Und noch einmal ein Foto aus der HQ Sandbox
Beim Audio-Codec geht Ken Cooke tief in die technischen Einzelheiten, was ich hier nicht zusammenfasse. Der Umgebungshall wird dann erst beim Nutzer vom Viewer auf dem Rechner hinzugefügt. Diese Engine berechnet anhand von 3D Objekten, die sich in der näheren Umgebung des Avatars befinden, die Streuung und Reflektionen der Schallwellen mittels Raycasting. Das klingt alles sehr komplex und das ist es auch.

Es gibt ein kurzes Beispielvideo, in dem das demonstriert wird. Der echte 3D-Effekt ist nur zu hören, wenn man das Video mit einem Kopfhörer anhört.

High Fidelity's 3D Audio in Virtual Reality



Der blaue Alien Avatar ist übrigens ein Freebie vom HiFi Marketplace. Den habe ich mir auch geholt, weil der so schön einfach ist. Man muss sich nicht um Kleidung oder Haarfarbe kümmern.^^

Quelle: [HiFi Blog] - 3D Audio for Shared VR

Bozo Bop Bag von Caitlyn
Der zweite neue HiFi Blogpost ist von Caitlyn Meeks und wurde heute erst veröffentlicht. Sie berichtet über ein weiteres Freebie, das sie selbst als Spielzeug zum Ausprobieren erstellt hat. Es nennt sich "Bozo Bop Bag" und war in den 1950'ern in den USA ein sehr beliebter Zeitvertreib.

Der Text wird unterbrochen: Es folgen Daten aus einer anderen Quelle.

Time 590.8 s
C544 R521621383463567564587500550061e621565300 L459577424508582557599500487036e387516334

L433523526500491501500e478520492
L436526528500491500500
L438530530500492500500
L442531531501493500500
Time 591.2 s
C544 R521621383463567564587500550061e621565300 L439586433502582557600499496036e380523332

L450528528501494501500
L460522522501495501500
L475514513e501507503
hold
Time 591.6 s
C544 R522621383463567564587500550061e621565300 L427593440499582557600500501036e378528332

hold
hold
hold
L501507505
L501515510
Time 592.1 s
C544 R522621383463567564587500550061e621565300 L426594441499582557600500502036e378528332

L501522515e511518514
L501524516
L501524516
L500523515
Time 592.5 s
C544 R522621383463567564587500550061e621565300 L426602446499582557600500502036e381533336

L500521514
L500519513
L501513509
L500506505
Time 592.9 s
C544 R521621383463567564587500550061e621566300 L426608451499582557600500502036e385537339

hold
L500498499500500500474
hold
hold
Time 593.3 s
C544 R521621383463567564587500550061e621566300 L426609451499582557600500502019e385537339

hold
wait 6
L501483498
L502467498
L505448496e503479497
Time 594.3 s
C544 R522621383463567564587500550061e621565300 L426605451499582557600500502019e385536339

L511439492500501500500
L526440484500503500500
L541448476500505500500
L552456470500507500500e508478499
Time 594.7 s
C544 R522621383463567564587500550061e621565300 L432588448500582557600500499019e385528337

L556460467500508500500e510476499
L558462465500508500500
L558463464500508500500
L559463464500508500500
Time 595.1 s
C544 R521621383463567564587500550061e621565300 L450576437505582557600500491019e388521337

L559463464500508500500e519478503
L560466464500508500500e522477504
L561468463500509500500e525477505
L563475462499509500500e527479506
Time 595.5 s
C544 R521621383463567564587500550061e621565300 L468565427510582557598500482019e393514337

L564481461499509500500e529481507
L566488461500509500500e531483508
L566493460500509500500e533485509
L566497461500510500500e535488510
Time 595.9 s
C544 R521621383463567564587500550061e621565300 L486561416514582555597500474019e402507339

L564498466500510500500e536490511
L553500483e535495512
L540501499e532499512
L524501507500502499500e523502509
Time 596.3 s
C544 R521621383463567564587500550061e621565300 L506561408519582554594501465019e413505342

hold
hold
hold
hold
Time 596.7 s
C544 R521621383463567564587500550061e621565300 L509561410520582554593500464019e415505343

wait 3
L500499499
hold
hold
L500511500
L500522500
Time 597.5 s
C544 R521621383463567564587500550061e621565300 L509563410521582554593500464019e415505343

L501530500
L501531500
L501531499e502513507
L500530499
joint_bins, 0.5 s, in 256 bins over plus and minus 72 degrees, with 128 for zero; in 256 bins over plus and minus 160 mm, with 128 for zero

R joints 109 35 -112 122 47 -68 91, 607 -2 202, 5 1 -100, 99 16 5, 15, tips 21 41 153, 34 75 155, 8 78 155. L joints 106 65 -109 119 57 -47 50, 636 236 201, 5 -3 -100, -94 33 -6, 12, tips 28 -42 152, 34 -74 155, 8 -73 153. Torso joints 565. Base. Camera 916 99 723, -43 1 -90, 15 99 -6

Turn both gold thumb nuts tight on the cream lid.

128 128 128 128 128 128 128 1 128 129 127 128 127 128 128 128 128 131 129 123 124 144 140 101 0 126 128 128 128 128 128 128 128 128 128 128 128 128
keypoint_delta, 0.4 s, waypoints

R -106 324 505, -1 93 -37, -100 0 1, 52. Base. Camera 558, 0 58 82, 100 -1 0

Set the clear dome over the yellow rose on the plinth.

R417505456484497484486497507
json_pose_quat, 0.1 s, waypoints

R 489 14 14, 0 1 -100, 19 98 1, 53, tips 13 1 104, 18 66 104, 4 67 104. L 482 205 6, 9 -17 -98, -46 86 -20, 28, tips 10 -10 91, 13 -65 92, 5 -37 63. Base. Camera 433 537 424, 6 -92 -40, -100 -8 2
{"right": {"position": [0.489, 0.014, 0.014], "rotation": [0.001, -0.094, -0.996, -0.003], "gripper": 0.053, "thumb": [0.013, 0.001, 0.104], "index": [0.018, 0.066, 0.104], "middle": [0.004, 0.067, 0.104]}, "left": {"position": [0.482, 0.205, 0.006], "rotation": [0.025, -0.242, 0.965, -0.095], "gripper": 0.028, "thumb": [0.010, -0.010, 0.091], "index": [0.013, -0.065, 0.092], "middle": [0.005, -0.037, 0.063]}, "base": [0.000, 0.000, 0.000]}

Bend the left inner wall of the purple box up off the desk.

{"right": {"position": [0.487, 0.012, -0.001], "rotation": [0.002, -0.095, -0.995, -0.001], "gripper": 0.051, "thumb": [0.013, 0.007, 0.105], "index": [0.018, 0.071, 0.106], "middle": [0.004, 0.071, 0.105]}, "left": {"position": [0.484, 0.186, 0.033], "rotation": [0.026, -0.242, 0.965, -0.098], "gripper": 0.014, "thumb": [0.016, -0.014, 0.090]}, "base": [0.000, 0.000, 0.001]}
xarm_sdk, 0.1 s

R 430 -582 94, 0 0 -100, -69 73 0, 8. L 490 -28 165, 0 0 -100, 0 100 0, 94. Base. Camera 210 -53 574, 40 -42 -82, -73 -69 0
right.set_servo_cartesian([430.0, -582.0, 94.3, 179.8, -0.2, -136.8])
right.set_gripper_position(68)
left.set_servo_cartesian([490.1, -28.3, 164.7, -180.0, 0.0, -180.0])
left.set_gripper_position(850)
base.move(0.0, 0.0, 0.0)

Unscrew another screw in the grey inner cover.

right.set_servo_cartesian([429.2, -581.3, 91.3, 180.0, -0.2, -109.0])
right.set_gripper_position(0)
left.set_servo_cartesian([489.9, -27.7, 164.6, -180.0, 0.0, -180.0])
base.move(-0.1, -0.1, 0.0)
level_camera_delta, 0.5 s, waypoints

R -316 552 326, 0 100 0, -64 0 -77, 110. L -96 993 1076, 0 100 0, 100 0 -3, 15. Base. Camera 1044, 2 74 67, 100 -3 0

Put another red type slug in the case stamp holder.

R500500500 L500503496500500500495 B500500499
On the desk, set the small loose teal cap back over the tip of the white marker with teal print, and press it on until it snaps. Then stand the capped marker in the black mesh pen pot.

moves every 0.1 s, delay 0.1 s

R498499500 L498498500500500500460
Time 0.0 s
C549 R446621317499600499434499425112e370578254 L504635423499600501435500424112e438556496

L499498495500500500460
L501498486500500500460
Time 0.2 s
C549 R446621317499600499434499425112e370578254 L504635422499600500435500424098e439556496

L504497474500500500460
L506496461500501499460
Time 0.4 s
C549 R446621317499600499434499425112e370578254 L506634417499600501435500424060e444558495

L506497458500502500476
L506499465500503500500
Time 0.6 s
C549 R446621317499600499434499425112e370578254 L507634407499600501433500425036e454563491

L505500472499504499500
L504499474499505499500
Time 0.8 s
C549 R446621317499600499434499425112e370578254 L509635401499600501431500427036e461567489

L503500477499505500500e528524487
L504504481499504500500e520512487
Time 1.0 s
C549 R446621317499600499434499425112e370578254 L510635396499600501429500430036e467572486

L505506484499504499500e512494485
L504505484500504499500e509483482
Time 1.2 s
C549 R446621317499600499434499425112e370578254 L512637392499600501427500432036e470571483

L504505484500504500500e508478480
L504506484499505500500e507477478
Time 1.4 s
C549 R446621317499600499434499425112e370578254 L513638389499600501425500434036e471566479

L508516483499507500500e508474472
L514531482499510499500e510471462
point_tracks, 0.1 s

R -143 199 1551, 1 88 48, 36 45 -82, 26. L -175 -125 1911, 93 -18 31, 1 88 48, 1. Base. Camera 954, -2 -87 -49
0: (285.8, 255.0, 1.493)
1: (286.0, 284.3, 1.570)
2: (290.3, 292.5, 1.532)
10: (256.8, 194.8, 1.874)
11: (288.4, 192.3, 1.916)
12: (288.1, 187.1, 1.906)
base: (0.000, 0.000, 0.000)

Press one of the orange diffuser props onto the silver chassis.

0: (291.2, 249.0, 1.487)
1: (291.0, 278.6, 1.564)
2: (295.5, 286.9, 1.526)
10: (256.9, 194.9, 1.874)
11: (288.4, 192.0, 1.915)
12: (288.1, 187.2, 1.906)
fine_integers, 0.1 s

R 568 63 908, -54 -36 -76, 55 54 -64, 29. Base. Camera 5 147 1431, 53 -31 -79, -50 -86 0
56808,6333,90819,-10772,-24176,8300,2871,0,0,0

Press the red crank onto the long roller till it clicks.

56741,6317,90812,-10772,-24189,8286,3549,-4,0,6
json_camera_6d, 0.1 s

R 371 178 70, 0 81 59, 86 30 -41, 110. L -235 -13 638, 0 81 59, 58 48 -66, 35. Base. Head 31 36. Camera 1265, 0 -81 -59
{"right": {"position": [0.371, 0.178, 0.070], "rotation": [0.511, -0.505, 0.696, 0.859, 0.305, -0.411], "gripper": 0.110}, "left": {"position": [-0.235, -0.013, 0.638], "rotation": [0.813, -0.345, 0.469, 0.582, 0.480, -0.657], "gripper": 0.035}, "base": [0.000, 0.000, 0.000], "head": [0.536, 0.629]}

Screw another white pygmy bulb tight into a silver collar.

Das ist eine Art Boxsack, der aber nicht an einem Seil hängt, sondern auf dem Boden steht und am tiefsten Punkt ein schweres Gewicht eingebaut hat. Boxt man nun gegen den Sack, fällt er nach hinten um und richtet sich gleich wieder auf.

Das hat nun Caitlyn als HiFi Objekt, inklusive des physikalischen Verhaltens gebaut. Auf ihren Fotos vom 3D-Modell, sieht das Teil aus, wie ein reales Objekt. Vor allem, weil sie durchgehend Materialtexturen verwendet hat.

Die Physik wird über Skripte erzeugt. Dazu gibt es Boxhandschuhe mit einer Kollisionshülle für den Avatar. Ein Video, wie das in HiFi dann aussieht, hat Caitlyn leider nicht im Blog gezeigt. Aber das Freebie kann man sich hier holen und es selbst ausprobieren.